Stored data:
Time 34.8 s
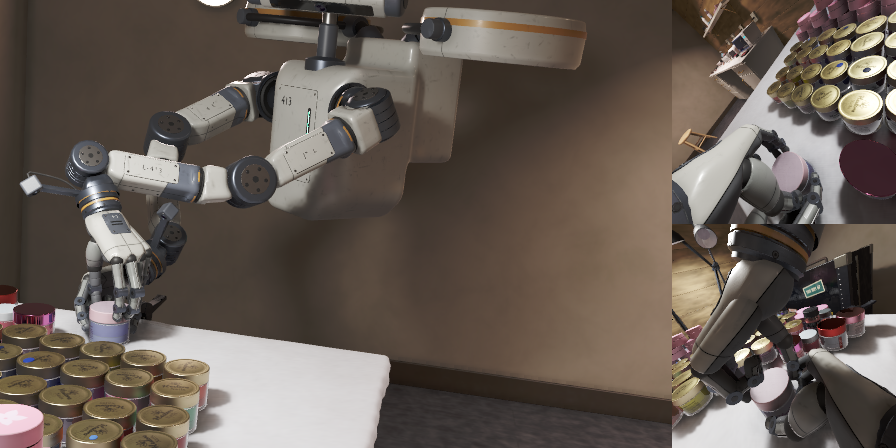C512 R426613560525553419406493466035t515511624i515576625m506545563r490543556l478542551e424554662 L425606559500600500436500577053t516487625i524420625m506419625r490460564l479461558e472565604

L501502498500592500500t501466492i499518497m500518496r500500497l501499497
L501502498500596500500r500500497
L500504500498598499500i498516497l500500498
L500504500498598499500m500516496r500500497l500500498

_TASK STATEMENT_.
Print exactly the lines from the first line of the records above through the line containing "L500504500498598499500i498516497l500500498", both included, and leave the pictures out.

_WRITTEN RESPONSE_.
Time 34.8 s
C512 R426613560525553419406493466035t515511624i515576625m506545563r490543556l478542551e424554662 L425606559500600500436500577053t516487625i524420625m506419625r490460564l479461558e472565604

L501502498500592500500t501466492i499518497m500518496r500500497l501499497
L501502498500596500500r500500497
L500504500498598499500i498516497l500500498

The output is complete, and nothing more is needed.